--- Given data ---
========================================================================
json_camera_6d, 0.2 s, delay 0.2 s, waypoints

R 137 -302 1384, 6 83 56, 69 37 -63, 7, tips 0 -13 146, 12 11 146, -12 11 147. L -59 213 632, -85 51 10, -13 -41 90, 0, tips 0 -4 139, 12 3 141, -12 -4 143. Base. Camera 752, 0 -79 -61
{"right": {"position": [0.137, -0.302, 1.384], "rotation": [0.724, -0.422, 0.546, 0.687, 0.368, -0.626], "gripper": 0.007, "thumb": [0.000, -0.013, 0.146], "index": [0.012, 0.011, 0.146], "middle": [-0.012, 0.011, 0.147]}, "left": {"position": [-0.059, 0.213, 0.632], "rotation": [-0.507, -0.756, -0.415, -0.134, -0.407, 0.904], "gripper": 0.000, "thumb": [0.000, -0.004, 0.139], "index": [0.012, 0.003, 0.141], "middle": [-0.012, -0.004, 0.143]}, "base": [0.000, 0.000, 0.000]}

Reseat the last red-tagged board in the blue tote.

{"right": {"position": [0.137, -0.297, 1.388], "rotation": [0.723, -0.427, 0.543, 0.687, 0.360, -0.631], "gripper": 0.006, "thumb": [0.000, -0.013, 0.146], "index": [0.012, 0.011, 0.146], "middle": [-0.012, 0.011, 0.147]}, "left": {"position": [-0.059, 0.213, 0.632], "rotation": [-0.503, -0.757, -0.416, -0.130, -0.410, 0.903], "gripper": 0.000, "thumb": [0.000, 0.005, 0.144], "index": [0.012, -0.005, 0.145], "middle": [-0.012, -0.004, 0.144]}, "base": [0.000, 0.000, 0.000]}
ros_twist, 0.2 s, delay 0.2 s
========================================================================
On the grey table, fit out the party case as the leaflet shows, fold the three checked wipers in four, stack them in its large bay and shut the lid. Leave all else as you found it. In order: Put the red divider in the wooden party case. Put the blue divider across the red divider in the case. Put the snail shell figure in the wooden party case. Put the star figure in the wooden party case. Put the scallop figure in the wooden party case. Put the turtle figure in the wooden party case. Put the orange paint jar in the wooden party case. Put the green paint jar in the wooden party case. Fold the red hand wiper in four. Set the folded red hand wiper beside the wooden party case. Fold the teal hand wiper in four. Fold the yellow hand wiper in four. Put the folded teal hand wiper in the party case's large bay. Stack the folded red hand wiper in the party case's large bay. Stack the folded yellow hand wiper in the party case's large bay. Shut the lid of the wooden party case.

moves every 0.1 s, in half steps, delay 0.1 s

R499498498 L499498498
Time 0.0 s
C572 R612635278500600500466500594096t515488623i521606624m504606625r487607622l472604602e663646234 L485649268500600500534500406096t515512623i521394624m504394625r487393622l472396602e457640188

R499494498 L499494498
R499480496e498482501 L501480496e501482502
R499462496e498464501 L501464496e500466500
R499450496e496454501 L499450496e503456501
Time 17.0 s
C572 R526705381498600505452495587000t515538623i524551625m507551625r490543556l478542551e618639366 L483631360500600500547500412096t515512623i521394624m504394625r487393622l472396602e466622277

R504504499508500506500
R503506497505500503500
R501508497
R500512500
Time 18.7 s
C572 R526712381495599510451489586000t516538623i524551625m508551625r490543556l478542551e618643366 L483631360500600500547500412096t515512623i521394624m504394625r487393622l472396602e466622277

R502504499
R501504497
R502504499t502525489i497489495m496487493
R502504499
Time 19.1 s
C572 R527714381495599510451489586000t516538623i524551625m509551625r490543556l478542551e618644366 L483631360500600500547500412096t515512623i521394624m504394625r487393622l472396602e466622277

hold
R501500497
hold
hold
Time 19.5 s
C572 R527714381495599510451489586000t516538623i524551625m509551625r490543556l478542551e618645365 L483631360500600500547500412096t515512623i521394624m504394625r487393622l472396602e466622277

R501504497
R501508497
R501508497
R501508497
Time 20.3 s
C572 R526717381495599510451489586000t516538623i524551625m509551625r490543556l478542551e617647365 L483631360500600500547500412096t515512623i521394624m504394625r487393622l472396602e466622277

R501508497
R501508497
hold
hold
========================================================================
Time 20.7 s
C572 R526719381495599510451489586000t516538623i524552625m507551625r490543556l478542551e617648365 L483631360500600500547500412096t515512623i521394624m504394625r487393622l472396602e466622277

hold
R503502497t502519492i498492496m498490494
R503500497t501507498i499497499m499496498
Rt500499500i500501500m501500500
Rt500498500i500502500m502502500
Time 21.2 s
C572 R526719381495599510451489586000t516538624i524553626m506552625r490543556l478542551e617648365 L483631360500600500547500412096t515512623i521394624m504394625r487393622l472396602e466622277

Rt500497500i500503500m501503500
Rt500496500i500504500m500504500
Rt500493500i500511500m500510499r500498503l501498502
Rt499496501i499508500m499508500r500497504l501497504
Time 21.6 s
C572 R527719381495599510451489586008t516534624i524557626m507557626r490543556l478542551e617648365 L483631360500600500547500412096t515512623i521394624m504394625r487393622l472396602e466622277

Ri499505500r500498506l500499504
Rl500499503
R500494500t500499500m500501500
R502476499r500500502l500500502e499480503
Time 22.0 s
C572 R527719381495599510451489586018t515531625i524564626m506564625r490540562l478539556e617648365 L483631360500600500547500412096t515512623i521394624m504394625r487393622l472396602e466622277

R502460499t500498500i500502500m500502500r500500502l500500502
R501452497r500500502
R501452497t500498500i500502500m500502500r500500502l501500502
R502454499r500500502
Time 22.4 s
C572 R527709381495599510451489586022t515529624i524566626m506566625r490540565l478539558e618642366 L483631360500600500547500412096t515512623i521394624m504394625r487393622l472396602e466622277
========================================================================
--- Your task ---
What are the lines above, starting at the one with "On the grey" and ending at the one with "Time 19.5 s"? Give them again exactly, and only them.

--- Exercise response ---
On the grey table, fit out the party case as the leaflet shows, fold the three checked wipers in four, stack them in its large bay and shut the lid. Leave all else as you found it. In order: Put the red divider in the wooden party case. Put the blue divider across the red divider in the case. Put the snail shell figure in the wooden party case. Put the star figure in the wooden party case. Put the scallop figure in the wooden party case. Put the turtle figure in the wooden party case. Put the orange paint jar in the wooden party case. Put the green paint jar in the wooden party case. Fold the red hand wiper in four. Set the folded red hand wiper beside the wooden party case. Fold the teal hand wiper in four. Fold the yellow hand wiper in four. Put the folded teal hand wiper in the party case's large bay. Stack the folded red hand wiper in the party case's large bay. Stack the folded yellow hand wiper in the party case's large bay. Shut the lid of the wooden party case.

moves every 0.1 s, in half steps, delay 0.1 s

R499498498 L499498498
Time 0.0 s
C572 R612635278500600500466500594096t515488623i521606624m504606625r487607622l472604602e663646234 L485649268500600500534500406096t515512623i521394624m504394625r487393622l472396602e457640188

R499494498 L499494498
R499480496e498482501 L501480496e501482502
R499462496e498464501 L501464496e500466500
R499450496e496454501 L499450496e503456501
Time 17.0 s
C572 R526705381498600505452495587000t515538623i524551625m507551625r490543556l478542551e618639366 L483631360500600500547500412096t515512623i521394624m504394625r487393622l472396602e466622277

R504504499508500506500
R503506497505500503500
R501508497
R500512500
Time 18.7 s
C572 R526712381495599510451489586000t516538623i524551625m508551625r490543556l478542551e618643366 L483631360500600500547500412096t515512623i521394624m504394625r487393622l472396602e466622277

R502504499
R501504497
R502504499t502525489i497489495m496487493
R502504499
Time 19.1 s
C572 R527714381495599510451489586000t516538623i524551625m509551625r490543556l478542551e618644366 L483631360500600500547500412096t515512623i521394624m504394625r487393622l472396602e466622277

hold
R501500497
hold
hold
Time 19.5 s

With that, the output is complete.